There are some challenging bits in here but let’s look at the code, the resulting plot, and then go over how we solved each data visualization problem.

# Create a tibble with the data we need
ratings_all <-
  ratings |> 
  mutate(series = as.factor(series)) |>
  mutate(episode_id = row_number()) |>
  select(episode_id, viewers_7day, series, episode)

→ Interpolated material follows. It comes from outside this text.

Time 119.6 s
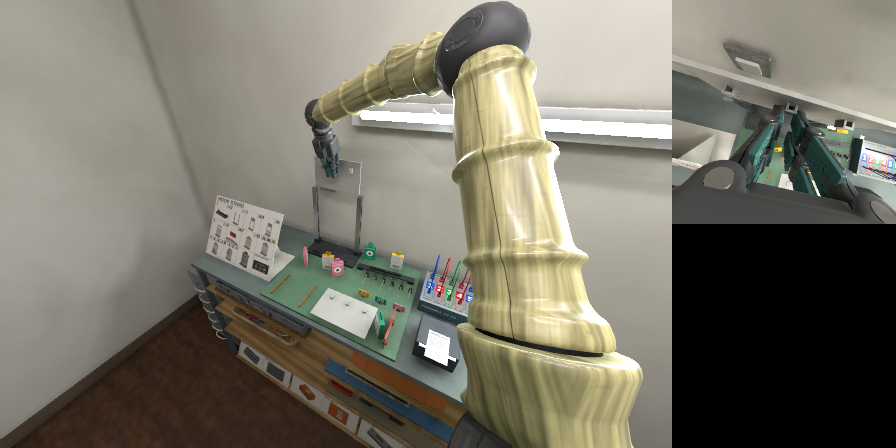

# Create a tibble with coordinates for the series labels
series_labels <-
  ratings_all |>
  group_by(series) |> 
  summarize(
    y_position = median(viewers_7day) + 1,
    x_position = mean(episode_id)
  )

# Generate the plot
ggplot(
  data = ratings_all,
  aes(x = episode_id, y = viewers_7day, fill = series)
  ) +
  geom_col(alpha = 0.9) +
  geom_text(
    data = series_labels,
    aes(label = series, x = x_position, y = y_position)
  ) +
  scale_fill_manual(
    values = bakeoff_palette(n = 10),
    guide = "none"
  ) +
  scale_x_discrete(expand = c(0, 0)) +
  labs(
    title = "Series 8 Experienced a Big Setback in Regards to Viewers",
    subtitle = "7-day viewers across all series/episodes",
    caption = "Data source: the ratings dataset from the bakeoff package.",
    x = NULL,
    y = "7-day Viewers"
  ) +
  theme_minimal() +
  theme(
    axis.text.x = element_blank(),
    axis.ticks.x = element_blank(),
    axis.title.x = element_blank(),
    panel.grid.major.x = element_blank(),
    panel.grid.minor.x = element_blank()
  )

This plot looks really good, and it’s very shareable. The title is pretty captivating, gets to the heart of the matter, and makes its case. The code is split into three main statements. The first gets the data needed for the plot. Having a factor for the series column in the ratings_all table is important for filling each series’ bars with a separate color. Having continuous episode numbers, independent of the series, is important for plotting the episode ratings in the correct order (it is a continuous scale after all). Selecting only the data you need keeps things tidy and keeps things organized and obvious for other people looking at your code (sharing code is also good, very good!).

What about the table that we called series_labels? Well, we need that to plot the series-number labels. We’re using the power of stats to generate the positions for the data labels. Using the median of each series’ ratings for the y position and the mean of that for the x position is pretty inspired. We also nudge the y positions up a little bit with the addition of 1 (try out different values and see for yourself what looks right).

After having those two tables made, we generate the plot. The ratings_all table is used to make the bars via geom_col(). With geom_text() we plot the text labels using that series_labels table. We have a wonderful set of color palettes in the bakeoff package; we can access the default palette "showstopper" by calling bakeoff_palette(). To add those colors to the different series’ bars, we need scale_fill_manual() to do that bit of work. To avoid a legend (don’t need it!), the guide = FALSE option is used. Labels are important and so we’ve added a title, subtitle, a caption, and a re-worked y-axis label with the ever-useful labs() function.

The resulting plot, again, is great! If shared via a Quarto document or through an email it would surely be a delight for the recipient.